Oncology Research and Development, GlaxoSmithKline, Stockley Park West, Middlesex, London, United Kingdom.
Head Neck. 2012 Feb;34(2):238-44. doi: 10.1002/hed.21720. Epub 2011 May 23.
Limited data exist on the burden of comorbidity among patients with squamous cell head and neck cancer (SCCHN) before and during cancer treatment.

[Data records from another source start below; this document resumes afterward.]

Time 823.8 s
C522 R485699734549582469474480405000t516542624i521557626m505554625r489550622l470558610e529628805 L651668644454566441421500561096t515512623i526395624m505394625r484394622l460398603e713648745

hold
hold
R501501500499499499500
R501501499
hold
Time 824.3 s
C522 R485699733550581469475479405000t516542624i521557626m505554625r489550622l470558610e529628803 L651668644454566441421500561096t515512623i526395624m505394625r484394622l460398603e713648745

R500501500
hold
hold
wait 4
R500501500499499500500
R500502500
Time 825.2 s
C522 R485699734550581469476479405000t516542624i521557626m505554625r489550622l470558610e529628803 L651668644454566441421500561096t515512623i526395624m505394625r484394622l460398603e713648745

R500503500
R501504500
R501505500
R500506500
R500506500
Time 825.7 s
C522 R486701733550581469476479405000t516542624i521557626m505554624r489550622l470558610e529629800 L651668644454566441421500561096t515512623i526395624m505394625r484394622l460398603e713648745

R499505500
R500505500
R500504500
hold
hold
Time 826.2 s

The precancer prevalence and incidence rates of 8 comorbid conditions were estimated among a population-based cohort of 1499 patients with SCCHN in the Netherlands. Patients with cancer, treatments, and comorbidities were identified in the PHARMO Record Linkage System (RLS) using hospital admissions and/or dispensing codes. Prevalence proportions and incidence rates were also compared against a matched cancer-free population.

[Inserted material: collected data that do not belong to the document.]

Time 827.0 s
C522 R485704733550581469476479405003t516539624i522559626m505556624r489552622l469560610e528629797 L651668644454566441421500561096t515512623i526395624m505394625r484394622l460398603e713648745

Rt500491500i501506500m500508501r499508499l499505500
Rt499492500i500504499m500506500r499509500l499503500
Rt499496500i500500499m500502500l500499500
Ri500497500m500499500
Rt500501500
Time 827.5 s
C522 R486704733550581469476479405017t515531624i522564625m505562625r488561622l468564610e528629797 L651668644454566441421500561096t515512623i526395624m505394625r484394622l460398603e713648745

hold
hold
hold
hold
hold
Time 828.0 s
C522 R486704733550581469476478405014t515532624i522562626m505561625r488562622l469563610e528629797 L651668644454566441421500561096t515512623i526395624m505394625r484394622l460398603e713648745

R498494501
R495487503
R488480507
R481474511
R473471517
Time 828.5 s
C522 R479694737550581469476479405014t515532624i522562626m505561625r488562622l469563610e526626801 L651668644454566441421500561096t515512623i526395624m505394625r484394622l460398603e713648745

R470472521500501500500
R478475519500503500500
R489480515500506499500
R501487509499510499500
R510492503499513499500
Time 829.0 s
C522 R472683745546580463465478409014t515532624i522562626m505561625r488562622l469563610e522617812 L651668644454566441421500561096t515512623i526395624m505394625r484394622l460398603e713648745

Cardiovascular (41%) and respiratory diseases (12%) were the most prevalent comorbidities. Incidence rates of most comorbidities were highest the first 6 months after cancer diagnosis and decreased over time. Patients receiving chemotherapy-based treatment had significantly higher incidence rates of anemia and other malignant diseases.
High rates of acute and chronic comorbidity were observed; knowledge of comorbidity burden aids in establishing a benefit-risk profile for investigational SCCHN therapies.

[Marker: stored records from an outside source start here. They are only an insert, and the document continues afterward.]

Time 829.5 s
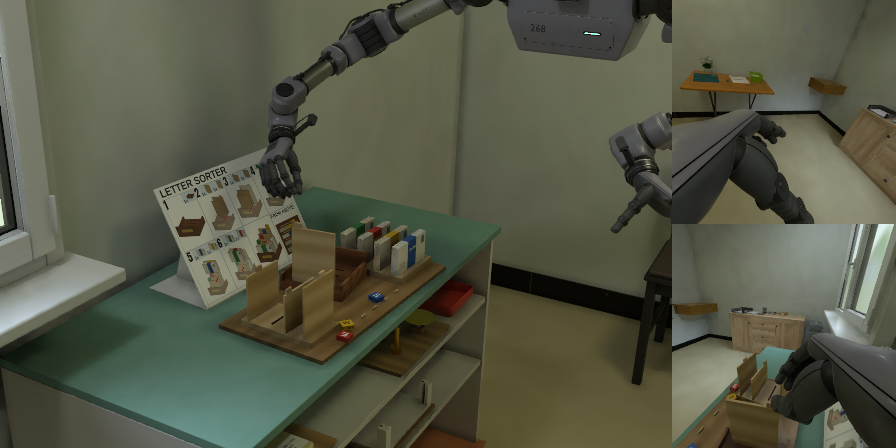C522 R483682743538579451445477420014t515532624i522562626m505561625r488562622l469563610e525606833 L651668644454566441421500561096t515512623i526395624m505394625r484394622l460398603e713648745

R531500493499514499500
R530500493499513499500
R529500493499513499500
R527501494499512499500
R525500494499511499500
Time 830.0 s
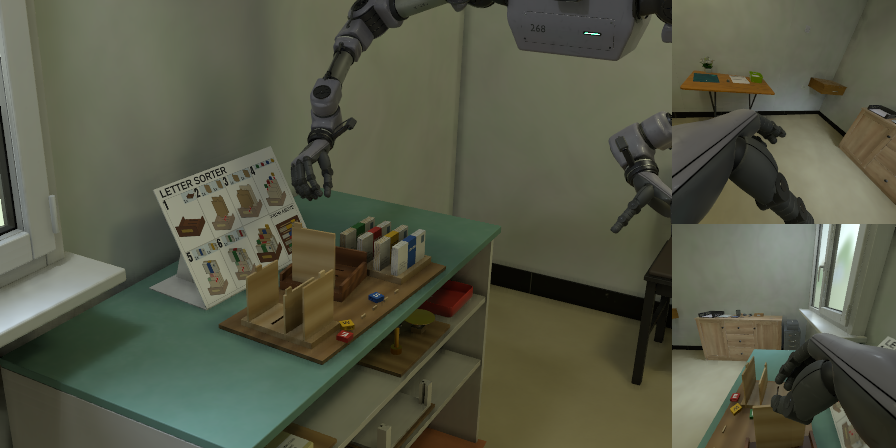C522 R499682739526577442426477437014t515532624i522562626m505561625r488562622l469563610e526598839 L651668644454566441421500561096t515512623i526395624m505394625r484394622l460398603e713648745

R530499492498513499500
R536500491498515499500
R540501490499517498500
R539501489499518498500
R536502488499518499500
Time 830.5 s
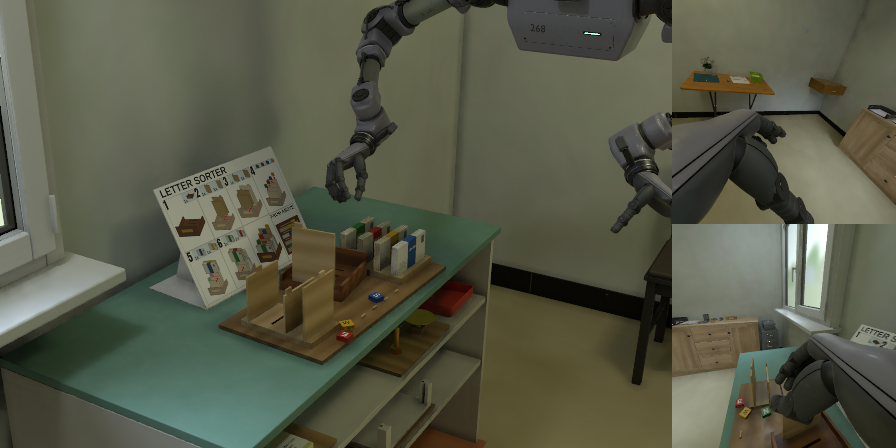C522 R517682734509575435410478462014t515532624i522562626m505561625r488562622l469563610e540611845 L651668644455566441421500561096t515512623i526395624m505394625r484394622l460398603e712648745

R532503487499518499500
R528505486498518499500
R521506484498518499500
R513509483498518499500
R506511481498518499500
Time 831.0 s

关于鳞状细胞头颈部癌症(SCCHN)患者在癌症治疗前后合并症的负担,现有数据有限。
在荷兰的一项基于人群的 1499 例 SCCHN 患者队列中,估计了 8 种合并症在癌症前的流行率和发病率。使用医院入院和/或配药代码,在 PHARMO 记录链接系统(RLS)中识别癌症患者、治疗和合并症。还将流行率比例和发病率与匹配的无癌症人群进行了比较。
心血管疾病(41%)和呼吸系统疾病(12%)是最常见的合并症。大多数合并症的发病率在癌症诊断后的前 6 个月最高,随后逐渐下降。接受基于化疗的治疗的患者贫血和其他恶性疾病的发病率明显更高。
观察到急性和慢性合并症的发生率较高;了解合并症负担有助于为研究性 SCCHN 治疗方法建立获益风险概况。